Is there hope? I think, sadly, that it is almost certainly too late. The trend is probably too far advanced now, too inevitable. The only possible hope would be for the Royal Family and their advisers to recognise, right now, that the PR strategy of these past 40 years has been a terrible, fundamental mistake, and to re-shape their future activities on the strict understanding that their importance as members of the Royal Family lies in the role they play. The fewer intimate details we know about them and their private lives, the greater the chance of success in the performance of their public roles. Perhaps the greatest hope lies in the record of the Queen herself. Despite the embarrassing mistake of that fly-on-the wall documentary, her entire life has been built around the meticulous performance of her public role, and the preservation of an almost impenetrable wall of discretion around her private life. She understands the contract between herself and her people.
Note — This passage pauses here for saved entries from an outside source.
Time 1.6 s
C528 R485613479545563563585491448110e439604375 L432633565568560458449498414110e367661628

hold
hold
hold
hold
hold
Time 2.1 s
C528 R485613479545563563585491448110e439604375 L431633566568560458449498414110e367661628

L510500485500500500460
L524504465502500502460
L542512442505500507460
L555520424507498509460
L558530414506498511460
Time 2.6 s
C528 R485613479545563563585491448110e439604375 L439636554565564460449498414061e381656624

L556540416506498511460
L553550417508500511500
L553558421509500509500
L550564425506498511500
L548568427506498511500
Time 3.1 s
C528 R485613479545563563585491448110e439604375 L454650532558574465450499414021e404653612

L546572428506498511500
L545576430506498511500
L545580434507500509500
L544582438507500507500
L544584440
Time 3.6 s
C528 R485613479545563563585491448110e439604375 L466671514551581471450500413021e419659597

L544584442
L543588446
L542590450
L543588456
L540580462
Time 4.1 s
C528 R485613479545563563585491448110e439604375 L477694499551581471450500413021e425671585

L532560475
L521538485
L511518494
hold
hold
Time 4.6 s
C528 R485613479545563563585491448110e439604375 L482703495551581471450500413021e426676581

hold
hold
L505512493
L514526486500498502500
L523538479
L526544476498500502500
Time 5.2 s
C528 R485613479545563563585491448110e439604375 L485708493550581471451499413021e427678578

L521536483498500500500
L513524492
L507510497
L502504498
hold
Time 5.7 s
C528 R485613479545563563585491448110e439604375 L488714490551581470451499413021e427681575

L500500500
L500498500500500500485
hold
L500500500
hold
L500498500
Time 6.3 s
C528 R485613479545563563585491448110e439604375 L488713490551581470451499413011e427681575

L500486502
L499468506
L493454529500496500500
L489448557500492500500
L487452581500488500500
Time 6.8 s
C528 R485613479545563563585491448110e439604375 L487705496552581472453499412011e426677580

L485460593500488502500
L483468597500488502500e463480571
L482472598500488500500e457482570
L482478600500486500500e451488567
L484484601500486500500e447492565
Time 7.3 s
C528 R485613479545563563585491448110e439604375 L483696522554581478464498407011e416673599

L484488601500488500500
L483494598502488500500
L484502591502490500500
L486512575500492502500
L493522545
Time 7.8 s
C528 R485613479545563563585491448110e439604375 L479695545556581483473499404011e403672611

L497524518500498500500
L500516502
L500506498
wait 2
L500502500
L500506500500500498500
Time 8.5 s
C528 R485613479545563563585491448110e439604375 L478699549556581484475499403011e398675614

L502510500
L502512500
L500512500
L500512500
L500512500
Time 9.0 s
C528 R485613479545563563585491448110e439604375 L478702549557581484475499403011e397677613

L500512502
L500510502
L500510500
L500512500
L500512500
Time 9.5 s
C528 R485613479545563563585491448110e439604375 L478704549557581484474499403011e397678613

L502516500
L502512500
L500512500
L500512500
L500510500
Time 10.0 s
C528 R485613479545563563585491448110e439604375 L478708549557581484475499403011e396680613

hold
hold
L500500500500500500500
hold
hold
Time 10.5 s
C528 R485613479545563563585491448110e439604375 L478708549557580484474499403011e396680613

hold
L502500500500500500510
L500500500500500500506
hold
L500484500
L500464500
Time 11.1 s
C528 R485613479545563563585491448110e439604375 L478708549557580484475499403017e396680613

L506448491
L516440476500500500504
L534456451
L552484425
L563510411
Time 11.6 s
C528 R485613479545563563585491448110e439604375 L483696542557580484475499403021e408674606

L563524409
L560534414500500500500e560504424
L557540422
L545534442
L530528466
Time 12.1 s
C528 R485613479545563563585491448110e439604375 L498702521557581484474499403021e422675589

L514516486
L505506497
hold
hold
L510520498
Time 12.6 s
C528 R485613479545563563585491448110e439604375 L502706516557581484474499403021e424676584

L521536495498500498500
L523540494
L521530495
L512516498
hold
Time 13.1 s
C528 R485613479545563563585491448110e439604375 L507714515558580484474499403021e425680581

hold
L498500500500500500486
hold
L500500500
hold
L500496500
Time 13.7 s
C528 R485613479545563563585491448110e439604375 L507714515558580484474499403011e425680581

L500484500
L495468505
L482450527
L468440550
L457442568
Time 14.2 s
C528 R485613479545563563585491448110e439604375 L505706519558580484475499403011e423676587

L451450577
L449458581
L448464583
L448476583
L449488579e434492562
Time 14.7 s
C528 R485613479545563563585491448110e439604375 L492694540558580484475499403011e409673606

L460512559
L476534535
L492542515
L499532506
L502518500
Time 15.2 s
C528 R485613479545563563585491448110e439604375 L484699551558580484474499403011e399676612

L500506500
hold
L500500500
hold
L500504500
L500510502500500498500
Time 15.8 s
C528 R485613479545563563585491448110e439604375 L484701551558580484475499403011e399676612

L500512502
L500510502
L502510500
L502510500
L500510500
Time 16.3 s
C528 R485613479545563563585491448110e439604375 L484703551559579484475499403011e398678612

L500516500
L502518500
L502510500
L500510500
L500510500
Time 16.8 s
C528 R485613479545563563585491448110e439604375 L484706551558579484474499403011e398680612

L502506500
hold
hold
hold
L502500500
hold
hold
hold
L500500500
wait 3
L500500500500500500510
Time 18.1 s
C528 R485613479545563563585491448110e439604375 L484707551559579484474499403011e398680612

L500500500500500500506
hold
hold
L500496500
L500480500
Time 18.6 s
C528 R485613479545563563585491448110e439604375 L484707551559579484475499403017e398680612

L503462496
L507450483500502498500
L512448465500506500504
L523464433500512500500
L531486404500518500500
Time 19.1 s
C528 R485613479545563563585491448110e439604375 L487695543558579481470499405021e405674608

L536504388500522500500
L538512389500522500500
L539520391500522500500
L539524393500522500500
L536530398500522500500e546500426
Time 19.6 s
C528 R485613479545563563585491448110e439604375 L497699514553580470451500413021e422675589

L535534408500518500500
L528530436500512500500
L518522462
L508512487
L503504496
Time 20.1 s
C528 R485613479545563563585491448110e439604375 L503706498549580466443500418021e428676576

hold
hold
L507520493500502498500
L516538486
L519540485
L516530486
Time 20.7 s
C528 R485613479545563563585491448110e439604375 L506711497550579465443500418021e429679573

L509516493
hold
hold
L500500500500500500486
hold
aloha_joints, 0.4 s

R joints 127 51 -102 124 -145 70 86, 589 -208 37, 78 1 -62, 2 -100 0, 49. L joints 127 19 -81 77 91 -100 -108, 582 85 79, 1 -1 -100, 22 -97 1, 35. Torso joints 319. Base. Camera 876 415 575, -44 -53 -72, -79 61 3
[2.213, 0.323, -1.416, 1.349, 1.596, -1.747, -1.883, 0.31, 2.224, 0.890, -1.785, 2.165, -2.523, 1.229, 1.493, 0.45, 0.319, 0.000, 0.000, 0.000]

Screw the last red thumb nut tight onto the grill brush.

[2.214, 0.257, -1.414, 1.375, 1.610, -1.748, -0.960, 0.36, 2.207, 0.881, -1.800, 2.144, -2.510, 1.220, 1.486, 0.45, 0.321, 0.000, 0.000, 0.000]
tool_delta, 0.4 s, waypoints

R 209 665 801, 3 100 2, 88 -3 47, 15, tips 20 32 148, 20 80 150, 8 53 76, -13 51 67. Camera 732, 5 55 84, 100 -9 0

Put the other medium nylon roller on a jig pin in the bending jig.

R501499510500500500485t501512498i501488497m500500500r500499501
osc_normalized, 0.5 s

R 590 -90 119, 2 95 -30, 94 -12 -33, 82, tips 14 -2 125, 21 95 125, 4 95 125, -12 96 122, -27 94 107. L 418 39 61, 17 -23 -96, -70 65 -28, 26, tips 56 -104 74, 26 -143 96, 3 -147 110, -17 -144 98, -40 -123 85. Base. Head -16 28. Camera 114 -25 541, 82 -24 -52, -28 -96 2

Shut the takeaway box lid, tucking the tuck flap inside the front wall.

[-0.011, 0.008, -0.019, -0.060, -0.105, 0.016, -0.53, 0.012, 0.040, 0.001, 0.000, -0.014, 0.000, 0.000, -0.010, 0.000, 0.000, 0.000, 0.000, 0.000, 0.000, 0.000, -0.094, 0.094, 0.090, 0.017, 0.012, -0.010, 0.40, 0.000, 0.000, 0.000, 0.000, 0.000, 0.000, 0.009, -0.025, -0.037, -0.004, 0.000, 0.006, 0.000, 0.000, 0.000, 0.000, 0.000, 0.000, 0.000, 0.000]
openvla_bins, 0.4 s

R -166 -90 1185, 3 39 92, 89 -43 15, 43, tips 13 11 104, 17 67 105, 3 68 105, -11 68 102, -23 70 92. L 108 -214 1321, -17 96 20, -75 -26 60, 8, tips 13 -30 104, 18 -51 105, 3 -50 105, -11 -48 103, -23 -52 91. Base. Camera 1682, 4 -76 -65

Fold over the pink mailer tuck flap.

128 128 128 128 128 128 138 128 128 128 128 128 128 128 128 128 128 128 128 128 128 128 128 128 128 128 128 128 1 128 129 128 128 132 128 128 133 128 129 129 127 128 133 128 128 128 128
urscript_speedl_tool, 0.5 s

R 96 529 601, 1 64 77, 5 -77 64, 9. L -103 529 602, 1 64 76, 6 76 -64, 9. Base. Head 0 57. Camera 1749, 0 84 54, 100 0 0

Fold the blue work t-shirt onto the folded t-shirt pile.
She performs her role, and her head is never one of those peeping round the stage curtain.
The public may want more. The media certainly will, and will rage at any reduction in their “royalty fix”. But ( however counter-intuitive this may sound) good PR does not always mean giving the public what they want. And sometimes, in PR, less is more. And less is what the Royal Family needs more of, if it is to survive. Less focus on individuals. Less intimate information. Less personality PR.